Wednesday 9 April 2014

Slashers: "The Strange Colours of Your Body's Tears"


The French writer-directors Hélène Cattet and Bruno Forzani specialise in meticulous recreations of the Italian slasher movies they doubtless grew up watching, illicitly, under the covers after lights-out - but the pair's films are really abstractions, suggesting what giallo might look like as viewed through the prism of the contemporary art world: they could almost be installations inspired by Deep Red or Suspiria, much as Douglas Gordon took Hitchcock's Psycho and stretched it into a 24-hour artefact. Their house style is to frame everything in extreme close-up: to its detractors, it can appear hectoring and insistent, over-emphatic. Where Dario Argento, a self-taught student of architecture, traditionally pulled his camera back to frame his panicked or predatory characters in space, Cattet and Forzani - perhaps acknowledging how creaky giallo might now appear to those ADD-afflicted thrill junkies raised on Hostel and Saw - zoom in and break the body down into its constitutent parts: flickering eyes, silent screams, heaving breasts. 

What we have here is giallo for the YouTube generation, hacking up and splicing together individually distinctive shots - bad dreams, crafty borrowings and other fevered imaginings - until they become a disturbing or otherwise impactful blur; the cutthroat razor wielded in those first-wave giallos as a murder weapon has here been reappropriated as an editing tool. This decidedly postmodern methodology proves particularly appropriate in the case of their latest, The Strange Colours of Your Body's Tears, which ultimately reveals itself to be a concept horror movie (akin to a concept album) about a body in the process of decomposition. This pair's debut Amer (2009) was deemed commercial enough to play in cinemas, encouraging the filmmakers to push their aesthetic further still: Strange Colour begins as a baroque game of cherchez la femme in an apartment block apparently stalked by a killer, then divides and subdivides to the point of narrative incomprehensibility.

These filmmakers tend to think in sequences, and concern themselves less with how these sequences might connect. Early on, there's a vivid substory in which one old dear tells our hero how her husband went missing several years before in the flat immediately above their own, wherein the directors work wonders with a doctor's stethoscope, long matches and considered sound design. A later, Lynchian creepout involves the protagonist finding himself assailed by doppelgangers of his naked self (splitters!), and dying over and over again until he wakes from slumber. Mostly, the film's going for instant, grabby effect, sacrificing coherence in search of the next thing that might catch and hold the eye. This process might see off anybody who wants their horror linear - The Quiet Ones plays nationwide from Friday, if that's what you're looking for - but it's never boring; instead, The Strange Colours of Your Body's Tears comes to compel as an abstract study of the lacerated self. You're forced to make thematic connections: the film is full of tearing, shattering and ripping away, and it isn't just bodies that come apart here, throwing up crystalline blood drops in slo-mo like rubies, but the screen itself, sledgehammered and sliced into a thousand pieces. 

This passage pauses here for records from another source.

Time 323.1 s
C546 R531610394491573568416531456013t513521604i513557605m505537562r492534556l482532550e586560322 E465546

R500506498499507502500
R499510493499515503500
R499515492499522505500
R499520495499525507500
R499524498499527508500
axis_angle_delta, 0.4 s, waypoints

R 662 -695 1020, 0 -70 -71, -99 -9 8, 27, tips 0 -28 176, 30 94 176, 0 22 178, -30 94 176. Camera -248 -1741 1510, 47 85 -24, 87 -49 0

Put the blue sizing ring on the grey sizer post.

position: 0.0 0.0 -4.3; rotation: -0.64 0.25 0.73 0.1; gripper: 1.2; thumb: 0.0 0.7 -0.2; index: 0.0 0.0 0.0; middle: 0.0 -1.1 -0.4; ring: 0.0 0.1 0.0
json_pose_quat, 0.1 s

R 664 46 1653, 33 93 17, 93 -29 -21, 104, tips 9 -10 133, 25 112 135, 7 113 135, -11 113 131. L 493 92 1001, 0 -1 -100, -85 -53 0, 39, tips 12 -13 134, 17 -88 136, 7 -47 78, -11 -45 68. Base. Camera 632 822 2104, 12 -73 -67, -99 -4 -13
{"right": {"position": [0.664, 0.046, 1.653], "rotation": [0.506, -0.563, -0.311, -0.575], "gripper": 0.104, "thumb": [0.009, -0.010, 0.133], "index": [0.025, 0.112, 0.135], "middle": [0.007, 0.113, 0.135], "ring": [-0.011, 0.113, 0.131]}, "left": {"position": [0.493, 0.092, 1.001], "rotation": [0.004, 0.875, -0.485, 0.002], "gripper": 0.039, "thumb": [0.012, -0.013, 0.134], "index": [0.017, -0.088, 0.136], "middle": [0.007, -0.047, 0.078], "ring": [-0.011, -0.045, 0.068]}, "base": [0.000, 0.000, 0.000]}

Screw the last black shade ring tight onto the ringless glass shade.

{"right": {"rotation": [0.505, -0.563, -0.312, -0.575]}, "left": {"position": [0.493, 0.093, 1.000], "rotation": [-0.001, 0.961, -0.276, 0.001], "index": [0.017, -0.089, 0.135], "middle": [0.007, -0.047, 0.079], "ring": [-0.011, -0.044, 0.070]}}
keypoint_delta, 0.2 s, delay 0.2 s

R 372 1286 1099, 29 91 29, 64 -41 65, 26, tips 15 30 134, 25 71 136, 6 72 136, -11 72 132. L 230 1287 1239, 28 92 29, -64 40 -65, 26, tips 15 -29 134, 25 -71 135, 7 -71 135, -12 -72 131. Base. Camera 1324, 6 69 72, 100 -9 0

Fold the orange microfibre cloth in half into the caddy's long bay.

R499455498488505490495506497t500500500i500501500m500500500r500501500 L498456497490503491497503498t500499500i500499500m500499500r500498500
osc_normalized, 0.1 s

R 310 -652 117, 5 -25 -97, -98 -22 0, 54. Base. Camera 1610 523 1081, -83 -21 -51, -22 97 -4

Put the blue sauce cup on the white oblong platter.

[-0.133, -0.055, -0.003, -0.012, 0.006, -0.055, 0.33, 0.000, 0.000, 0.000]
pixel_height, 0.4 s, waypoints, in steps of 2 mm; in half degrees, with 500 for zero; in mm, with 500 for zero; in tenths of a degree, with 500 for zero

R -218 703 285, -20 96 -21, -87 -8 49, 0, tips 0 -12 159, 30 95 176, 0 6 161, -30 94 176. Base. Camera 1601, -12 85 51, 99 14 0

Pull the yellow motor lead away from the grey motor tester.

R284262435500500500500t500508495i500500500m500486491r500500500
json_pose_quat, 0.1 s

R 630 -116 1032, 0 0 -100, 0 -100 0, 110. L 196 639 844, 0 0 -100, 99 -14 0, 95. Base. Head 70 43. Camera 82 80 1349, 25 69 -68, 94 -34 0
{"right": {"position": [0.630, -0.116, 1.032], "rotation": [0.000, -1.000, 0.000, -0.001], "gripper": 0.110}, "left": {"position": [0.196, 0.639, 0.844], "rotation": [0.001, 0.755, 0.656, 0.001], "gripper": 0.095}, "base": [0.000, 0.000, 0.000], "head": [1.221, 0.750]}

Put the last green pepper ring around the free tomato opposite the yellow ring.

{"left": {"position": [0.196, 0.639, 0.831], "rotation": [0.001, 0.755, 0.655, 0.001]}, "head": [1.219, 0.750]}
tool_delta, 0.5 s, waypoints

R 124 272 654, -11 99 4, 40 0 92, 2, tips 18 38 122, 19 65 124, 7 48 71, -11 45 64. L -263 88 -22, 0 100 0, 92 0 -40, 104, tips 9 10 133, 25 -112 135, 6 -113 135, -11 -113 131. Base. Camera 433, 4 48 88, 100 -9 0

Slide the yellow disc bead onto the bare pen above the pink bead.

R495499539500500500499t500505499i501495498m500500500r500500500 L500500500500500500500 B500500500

I don't doubt there will be some who dismiss these pieces - and Strange Colours is very much of a piece with the directors' earlier work - as artfully dressed (or undressed) titbits, a new line of horror tchotchkes rather than anything more substantial. Just as there are those purists who turn up their noses at the Insidious movies for carrying with them the whiff of popcorn, one might react with equal disdain to a work that trails the smell of the gallery with it: consider, just for starters, the way a slow pan into a scalp laceration seeks to recall both Godard's coffee cup and Courbet's vagina. (Hey, where's the Doug Bradley cameo?) Yet all these hints and teases, drips and drabs do eventually pool together and carry us somewhere: the genuinely bravura final twist explains that rather highfalutin title, while reframing everything we've been watching as a feminine equivalent to Matthew Barney's testicular Cremaster movies. More than gifted manipulators of sound and image, Cattet and Forzani are artists at large in a genre sometimes prone to hackwork.

The Strange Colour of Your Body's Tears opens in selected cinemas from Friday.